The Search Ends - Grabbing The Flag
After consulting some people afterward, I found that, because of the paging at play here, I should have been using the vaddump plugin to investigate the Powershell process. I won’t explain everything about it because this has already been dragged on long enough, but I’ll link you to this Andrea Fortuna cheatsheet highlighting some basic usage, and this blog explaining what VAD is. To keep it very, very simple, vaddump will show up cleaner because it specifically looks at the VAD tree, which is a data structure that keeps track of various pages in memory. I’m checking Powershell not only because Goomba/st4ckh0und on the HTB discord said so, but because it makes more sense to check Powershell as that is the thing injecting the DLL, and is more likely to contain all of the bytes, properly.
Update - 5/20/22
So apparently I’ve gotten a few things wrong with my explanation, and even the author of the challenge also had a misconception that Goomba/st4ckh0und explained this morning/last night, and I thought it was worth interrupting this explanation to clarify some things up to this point.
(1) So, the memory dump approach actually does work if you use something like IDA. The reason vaddump works more nicely is because we’re dumping the virtual pages (which are aligned on a page boundary). When a PE file is loaded from disk, the in-file sections are written to these virtual pages, which is why the vaddump requires much less cleanup work.
When you dump it from memory like we were doing, we’re getting the raw binary data, as opposed to the desired PE file in it’s regular structure.
In conclusion, memdump still works, but you’re not actually dumping the DLL, you’re getting raw binary data as opposed to the full file. Hence, we see all of the null bytes in the middle that wouldn’t normally be there.
According to the author (thewildspirit), using dlldump with the --force option would have retrieved it despite the DLL not being present in the PEB list (due to how it was loaded, but I haven’t tested it, nor do I really plan to because it’s already taken me long enough to do this once :)
(2) Invoke-ReflectivePEInjection, the Powershell Script that injected the DLL, doesn’t actually do reflective DLL injection. I’ll let the screenshot explain.
It might seem overkill to draw that line, but obviously each method has different symptoms that will change exactly what you need to hunt for. This distinction is likely the reason it wasn’t easily discoverable by the malfind (or similar) plugin, as it wasn’t actually reflective, as many of the examples I was looking at online were able to use malfind/malfinddeep/etc. to locate the exact location.

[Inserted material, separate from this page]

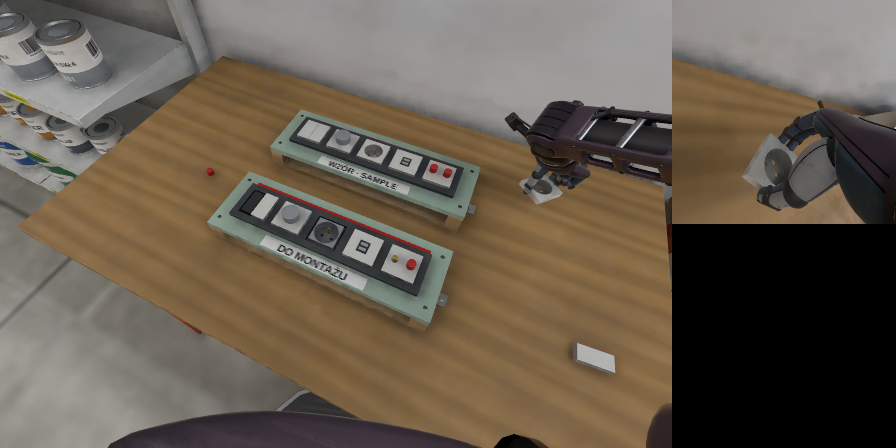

Hopefully by this point, I’ve covered all of my bases and I’m more correct about stuff than I was before. If not, feel free to reach out and clarify. Back to your normally scheduled programming.
Back to the Lab Again
I’ll start by hunting down which of my vaddumps have the DLL inside it by running a quick one-liner.
I get two files back from it, and I’ll start with the one with the most occurences of the string, powershell.exe.3e74e488.0x01b20000-0x03b1ffff.dmp. I’ll use xxd to identify where exactly the DLL might be, based on the offsets identified by strings.

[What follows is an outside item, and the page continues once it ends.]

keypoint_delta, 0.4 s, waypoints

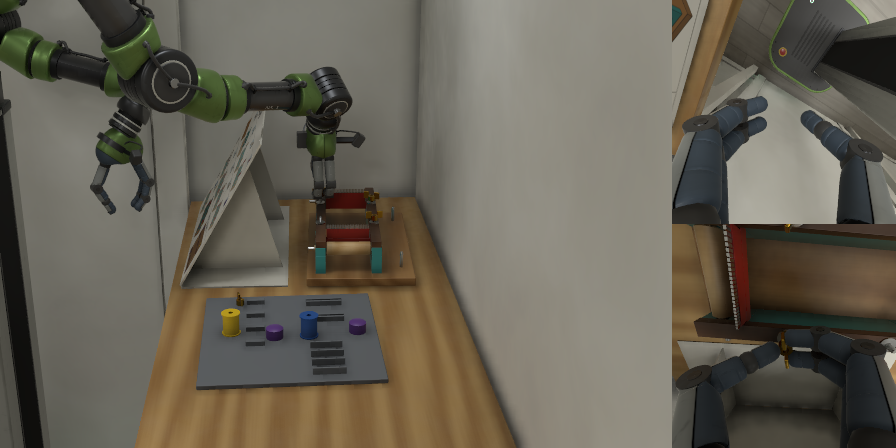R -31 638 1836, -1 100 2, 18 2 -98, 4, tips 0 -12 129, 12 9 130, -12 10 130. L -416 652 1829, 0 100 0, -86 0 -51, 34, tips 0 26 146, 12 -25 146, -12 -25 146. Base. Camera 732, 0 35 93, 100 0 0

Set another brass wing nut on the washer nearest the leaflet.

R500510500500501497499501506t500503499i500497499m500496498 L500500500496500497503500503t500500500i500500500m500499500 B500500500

Also note that for this one, the magic bytes are actually there.
I’ll write another Python script to extract the DLL, tinkering with values until I have it just where I want it.
And drum roll for ghidra…
It worked! We have a clean decompile. Now, if we look at VoidFunc, we see many, many single characters/bytes that are eventually concatenated and called by WinExec. I’ll copy the bytes out into CyberChef, and move them around so that I can decode them to ASCII.
All that work, for a small encoded powershell command? I’ll copy the base64 string and decode it on the command line.
I’ve gotta say, this was the most disappointing result possible, but at least we’ve done it. I’m pretty sure we all learned something along the way.